第349話

~ハルが異世界召喚されてから7日目~


<帝国領>


 朝、目が覚めた。オーウェンは夢を見ていた。とても嫌な夢だ。


 どんな攻撃を繰り出しても、相手はヒラリと躱し、オーウェンを挑発する。


 全力の攻撃、全力の魔法。


 しかしこの相手には何をしても通用しないとオーウェンは悟ったその瞬間、目が覚めた。


 オーウェンは目を擦り、夢で戦っていた相手のことを朧気ながら考えてはかき消す。


 ──夢でよかった……いや本当にそうか?これからまだ見ぬ強敵と出くわした時、俺はどうする?


 昨日の訓練で自分では到底到達できない境地を目の当たりにした。


 自分ですら、精神的なダメージを負ったのだから、シャーロットやヒヨリもきっと元気がないはずだとオーウェンは思う。


 ──アベルは……ってなんで俺がアイツなんかのことを心配しなきゃなんねぇんだ!? 


 加えてオーウェンは新人のハルについて考えた。


 ──ハルの野郎、目の前で鎌を振り払われて死にかけてたもんな?先輩の俺が元気付けてやんねぇとな!!


 オーウェンは先輩らしく振る舞おうと、少し胸を張りながら自室を出た。


 キッチンへ向かうと、自分より早起きのシャーロットが相変わらず身なりをキチンと整えて、先にその場にいた。シャーロットは何やら手紙のようなものを読んでいる。


 食卓には、朝食が並べられており、ハルは見当たらない。


「なぁ?ハルの野郎は?」


 この時初めてシャーロットをちゃんと見た。何やら怪訝な表情を浮かべながら手紙を読んでいたようだ。


 シャーロットは顔を上げて、オーウェンにその手紙を見せた。


「あん?これ、ハルが書いた手紙か?」


 オーウェンはその手紙を読んだ。


「はぁ?なんだそりゃ!?」


─────────────────────


 訓練場の簡素な赤土ではなく、緑生い茂る広大な野原に300人が整列している。それぞれが鎧に身を包み訓練用の剣を腰に差していた。


 そんな300人が整列している壮観な景色を端から端まで眺めるギュンターは、口を開く。


「今日は特待生が加わっての合同訓練だ!連携は勿論、互いの動きが合わなかった際はきちんと擦り合わせておくように!!」


 ギュンターは自分の隊の者達に言った。野原と同じ様な緑色のリーゼントが勇ましく映える。横目で自分と同じようにして並ぶ特待生達を見た。

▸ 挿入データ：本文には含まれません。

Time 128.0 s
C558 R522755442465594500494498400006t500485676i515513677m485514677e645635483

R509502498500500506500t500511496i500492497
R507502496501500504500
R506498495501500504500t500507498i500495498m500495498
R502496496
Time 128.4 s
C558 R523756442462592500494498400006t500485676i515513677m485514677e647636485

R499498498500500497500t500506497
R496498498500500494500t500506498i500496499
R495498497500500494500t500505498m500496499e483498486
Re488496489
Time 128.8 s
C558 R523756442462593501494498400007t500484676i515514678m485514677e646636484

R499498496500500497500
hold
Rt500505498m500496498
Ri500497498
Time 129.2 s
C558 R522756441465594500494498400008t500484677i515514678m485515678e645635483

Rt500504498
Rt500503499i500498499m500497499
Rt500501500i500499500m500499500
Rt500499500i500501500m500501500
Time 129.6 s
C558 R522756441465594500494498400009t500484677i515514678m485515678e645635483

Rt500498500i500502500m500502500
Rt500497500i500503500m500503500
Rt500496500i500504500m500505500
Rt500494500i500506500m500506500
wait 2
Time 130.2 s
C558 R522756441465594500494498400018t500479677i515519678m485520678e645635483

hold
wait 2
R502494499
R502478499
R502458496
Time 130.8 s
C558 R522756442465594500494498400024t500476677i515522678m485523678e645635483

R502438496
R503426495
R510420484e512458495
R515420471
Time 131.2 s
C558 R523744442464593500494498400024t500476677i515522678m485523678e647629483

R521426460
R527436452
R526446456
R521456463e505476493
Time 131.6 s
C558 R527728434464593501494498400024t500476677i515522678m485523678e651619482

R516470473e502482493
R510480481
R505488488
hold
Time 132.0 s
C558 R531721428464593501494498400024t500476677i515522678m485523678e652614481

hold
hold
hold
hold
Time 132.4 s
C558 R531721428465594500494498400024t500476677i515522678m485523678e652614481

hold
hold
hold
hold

 一際目立つのは四騎士シドー・ワーグナーの息子アベルだ。無表情からくる凛とした佇まいは、何事にも動じない強者の振る舞いを感じる。


 ゴクリと唾を飲み込むギュンター。


 次に挑発的に、にやついたオーウェン・ブレイドを見やる。


 ──前四騎士エンゲルベルトの使っていたフレイムブリンガーを所有することを許可され、自身も第三階級魔法を行使できる逸材……ブレイド家は代々気に食わん奴が多いがやはりコイツも気に食わん……


 そして、ヒヨリ、シャーロットと順番に流し見て、ギュンターは疑問に思った。


 ──4人か?ミュラー様が合格させた奴が見当たらんが……


 ギュンターはこの日、ミュラーの独断によって決まった特待生ハル・ミナミノがどれ程の者なのか、場合によっては特待生から降格させることも視野に入れながら訓練を実施しようとしていた。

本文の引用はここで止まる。